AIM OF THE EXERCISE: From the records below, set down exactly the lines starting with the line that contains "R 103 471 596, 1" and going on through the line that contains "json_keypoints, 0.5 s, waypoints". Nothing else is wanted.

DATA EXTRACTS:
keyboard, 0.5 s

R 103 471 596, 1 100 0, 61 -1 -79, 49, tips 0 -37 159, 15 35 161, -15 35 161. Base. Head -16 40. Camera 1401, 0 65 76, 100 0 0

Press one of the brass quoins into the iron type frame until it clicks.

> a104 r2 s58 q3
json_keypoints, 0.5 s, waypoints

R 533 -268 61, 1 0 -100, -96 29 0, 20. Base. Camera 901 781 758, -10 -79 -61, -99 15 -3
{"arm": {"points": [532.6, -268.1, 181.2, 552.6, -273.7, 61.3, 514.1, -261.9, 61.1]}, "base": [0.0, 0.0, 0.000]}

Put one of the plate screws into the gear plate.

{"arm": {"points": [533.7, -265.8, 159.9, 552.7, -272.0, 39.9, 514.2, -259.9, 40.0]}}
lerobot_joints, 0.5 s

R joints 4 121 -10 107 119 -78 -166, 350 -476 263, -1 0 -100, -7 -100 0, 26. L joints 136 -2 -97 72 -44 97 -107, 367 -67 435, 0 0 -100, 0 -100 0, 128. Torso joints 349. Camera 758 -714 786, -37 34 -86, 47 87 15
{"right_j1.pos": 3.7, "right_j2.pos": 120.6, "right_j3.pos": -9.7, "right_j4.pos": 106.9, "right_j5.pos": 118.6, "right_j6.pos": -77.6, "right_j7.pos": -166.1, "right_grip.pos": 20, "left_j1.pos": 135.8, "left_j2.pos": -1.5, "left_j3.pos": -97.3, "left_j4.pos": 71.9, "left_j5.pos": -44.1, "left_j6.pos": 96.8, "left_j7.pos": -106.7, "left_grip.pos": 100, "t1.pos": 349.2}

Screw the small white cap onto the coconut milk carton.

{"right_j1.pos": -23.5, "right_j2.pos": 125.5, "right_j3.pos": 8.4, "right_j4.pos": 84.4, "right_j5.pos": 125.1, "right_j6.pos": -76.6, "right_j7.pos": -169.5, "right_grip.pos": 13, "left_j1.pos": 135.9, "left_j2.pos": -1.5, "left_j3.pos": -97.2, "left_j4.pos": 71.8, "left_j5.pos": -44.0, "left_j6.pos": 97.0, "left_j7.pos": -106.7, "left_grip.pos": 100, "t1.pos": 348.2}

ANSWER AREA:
R 103 471 596, 1 100 0, 61 -1 -79, 49, tips 0 -37 159, 15 35 161, -15 35 161. Base. Head -16 40. Camera 1401, 0 65 76, 100 0 0

Press one of the brass quoins into the iron type frame until it clicks.

> a104 r2 s58 q3
json_keypoints, 0.5 s, waypoints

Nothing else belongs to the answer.